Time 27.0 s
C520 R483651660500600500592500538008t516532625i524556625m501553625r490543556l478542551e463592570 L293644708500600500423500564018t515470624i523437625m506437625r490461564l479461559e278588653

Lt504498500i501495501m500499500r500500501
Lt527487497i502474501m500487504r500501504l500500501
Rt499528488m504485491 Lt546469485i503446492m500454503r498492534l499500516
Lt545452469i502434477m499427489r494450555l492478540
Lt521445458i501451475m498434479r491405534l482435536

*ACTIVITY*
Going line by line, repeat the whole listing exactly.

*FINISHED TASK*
Time 27.0 s
C520 R483651660500600500592500538008t516532625i524556625m501553625r490543556l478542551e463592570 L293644708500600500423500564018t515470624i523437625m506437625r490461564l479461559e278588653

Lt504498500i501495501m500499500r500500501
Lt527487497i502474501m500487504r500501504l500500501
Rt499528488m504485491 Lt546469485i503446492m500454503r498492534l499500516
Lt545452469i502434477m499427489r494450555l492478540
Lt521445458i501451475m498434479r491405534l482435536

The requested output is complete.